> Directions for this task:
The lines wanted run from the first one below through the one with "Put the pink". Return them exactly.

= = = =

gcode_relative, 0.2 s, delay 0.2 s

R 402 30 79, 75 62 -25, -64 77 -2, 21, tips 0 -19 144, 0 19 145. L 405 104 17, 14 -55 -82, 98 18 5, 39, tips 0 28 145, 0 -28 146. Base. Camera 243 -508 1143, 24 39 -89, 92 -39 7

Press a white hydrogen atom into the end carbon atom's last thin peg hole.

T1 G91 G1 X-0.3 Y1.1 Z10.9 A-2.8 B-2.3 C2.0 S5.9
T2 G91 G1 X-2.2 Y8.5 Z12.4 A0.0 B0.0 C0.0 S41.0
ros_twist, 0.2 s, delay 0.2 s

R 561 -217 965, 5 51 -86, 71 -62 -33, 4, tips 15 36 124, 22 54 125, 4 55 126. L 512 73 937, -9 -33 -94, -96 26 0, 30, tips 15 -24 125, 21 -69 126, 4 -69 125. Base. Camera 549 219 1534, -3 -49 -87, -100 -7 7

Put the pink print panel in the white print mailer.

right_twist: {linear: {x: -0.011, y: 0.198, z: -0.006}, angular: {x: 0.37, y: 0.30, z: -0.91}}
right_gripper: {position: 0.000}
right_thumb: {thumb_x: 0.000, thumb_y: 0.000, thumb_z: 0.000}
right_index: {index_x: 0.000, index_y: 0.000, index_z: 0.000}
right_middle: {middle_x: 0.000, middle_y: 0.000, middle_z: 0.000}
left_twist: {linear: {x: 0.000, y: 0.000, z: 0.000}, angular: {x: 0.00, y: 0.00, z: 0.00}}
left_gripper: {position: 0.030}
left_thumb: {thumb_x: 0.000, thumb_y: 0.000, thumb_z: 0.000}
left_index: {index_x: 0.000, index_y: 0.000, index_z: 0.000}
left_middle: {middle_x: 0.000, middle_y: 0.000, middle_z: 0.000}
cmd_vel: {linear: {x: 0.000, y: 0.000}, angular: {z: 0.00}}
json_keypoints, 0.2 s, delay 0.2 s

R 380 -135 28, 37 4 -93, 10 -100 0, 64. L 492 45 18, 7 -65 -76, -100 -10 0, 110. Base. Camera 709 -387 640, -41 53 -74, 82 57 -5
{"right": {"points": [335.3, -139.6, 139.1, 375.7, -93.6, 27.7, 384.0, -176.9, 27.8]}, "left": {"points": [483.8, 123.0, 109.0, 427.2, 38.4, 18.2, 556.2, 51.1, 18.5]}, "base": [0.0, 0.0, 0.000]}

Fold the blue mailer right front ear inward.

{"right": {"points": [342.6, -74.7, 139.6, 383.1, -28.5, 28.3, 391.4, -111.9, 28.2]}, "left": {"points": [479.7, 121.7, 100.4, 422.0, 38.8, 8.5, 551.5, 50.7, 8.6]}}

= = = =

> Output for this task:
gcode_relative, 0.2 s, delay 0.2 s

R 402 30 79, 75 62 -25, -64 77 -2, 21, tips 0 -19 144, 0 19 145. L 405 104 17, 14 -55 -82, 98 18 5, 39, tips 0 28 145, 0 -28 146. Base. Camera 243 -508 1143, 24 39 -89, 92 -39 7

Press a white hydrogen atom into the end carbon atom's last thin peg hole.

T1 G91 G1 X-0.3 Y1.1 Z10.9 A-2.8 B-2.3 C2.0 S5.9
T2 G91 G1 X-2.2 Y8.5 Z12.4 A0.0 B0.0 C0.0 S41.0
ros_twist, 0.2 s, delay 0.2 s

R 561 -217 965, 5 51 -86, 71 -62 -33, 4, tips 15 36 124, 22 54 125, 4 55 126. L 512 73 937, -9 -33 -94, -96 26 0, 30, tips 15 -24 125, 21 -69 126, 4 -69 125. Base. Camera 549 219 1534, -3 -49 -87, -100 -7 7

Put the pink print panel in the white print mailer.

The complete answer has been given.